A. m+1/2(m-k) B. m+1/2((m-k)/k)m C. (m*sqrt(m))/sqrt(k) D. m^2/2k; E. km^2

At the end of each year, the value of a certain antique watch is "c" percent more than its value one year earlier, where "c" has the same value each year. If the value of the watch was "k" dollars on January 1, 1992, and "m" dollars on January 1, 1994, then in terms of "m" and "k", what was the value of the watch, in dollars, on January 1, 1995?

A) m+1/2(m-k) B) m+1/2((m-k)/k)m C) (m*sqrt(m))/sqrt(k) D)m^2/2k; E) km^2

please show any work and explanations please. OA to follow.

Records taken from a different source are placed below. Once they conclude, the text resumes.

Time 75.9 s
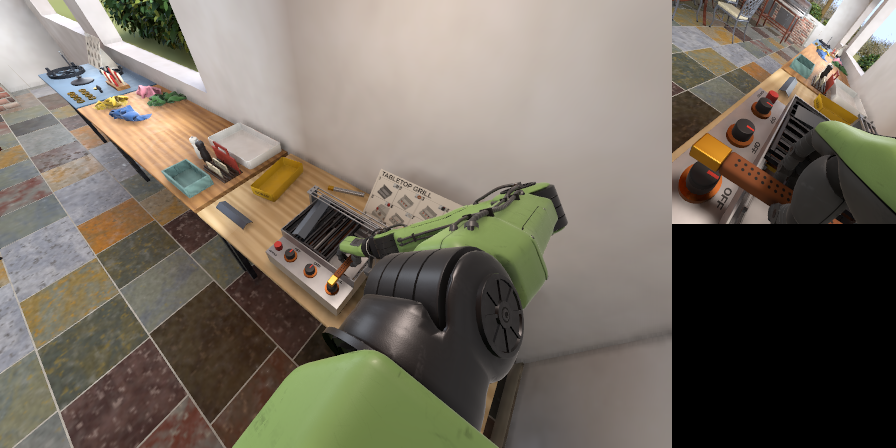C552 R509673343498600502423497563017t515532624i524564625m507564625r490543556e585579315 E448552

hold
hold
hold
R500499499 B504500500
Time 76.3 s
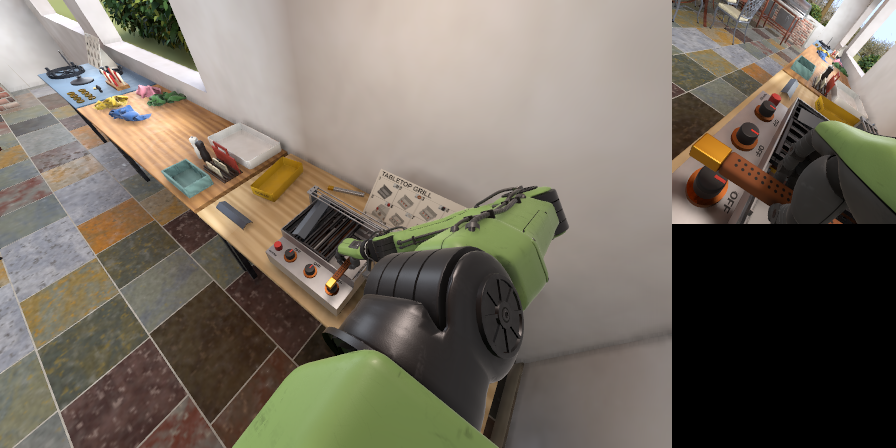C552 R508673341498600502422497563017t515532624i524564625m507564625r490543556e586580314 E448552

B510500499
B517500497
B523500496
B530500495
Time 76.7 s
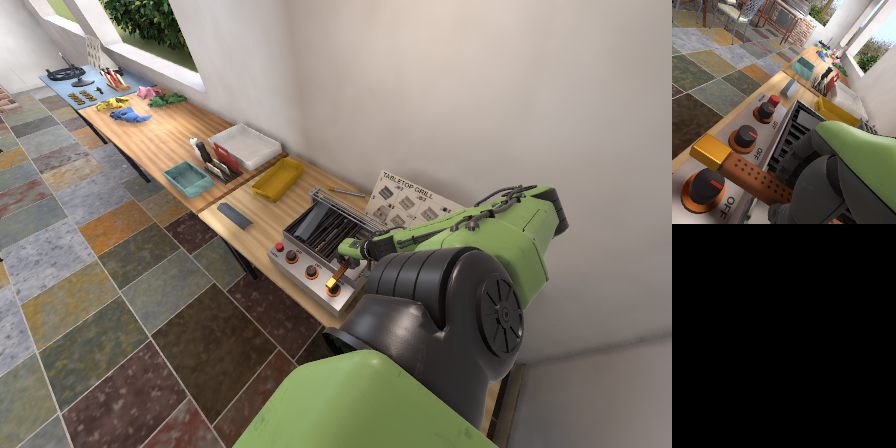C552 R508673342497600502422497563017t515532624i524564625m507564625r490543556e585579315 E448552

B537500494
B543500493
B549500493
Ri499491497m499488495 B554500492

m = k*(1+c/100)^2 ? Since it says in the question, 'c percent more'..

Yes, it should.

At the end of each year, the value of a certain antique watch is "c" percent more than its value one year earlier, where "c" has the same value each year. If the value of the watch was "k" dollars on January 1, 1992, and "m" dollars on January 1, 1994, then in terms of "m" and "k", what was the value of the watch, in dollars, on January 1, 1995? A. m+1/2(m-k) B. m+1/2((m-k)/k)m C. (m*sqrt(m))/sqrt(k) D. m^2/2k; E. km^2

Price in 1992 - \(k\); Price in 1993 - \(k*(1+\frac{c}{100})\); Price in 1994 - \(k*(1+\frac{c}{100})^2=m\) --> \((1+\frac{c}{100})=\sqrt{\frac{m}{k}}\); Price in 1995 - \(m*(1+\frac{c}{100})=m*\sqrt{\frac{m}{k}\).

Re: At the end of each year, the value of a certain antique [#permalink]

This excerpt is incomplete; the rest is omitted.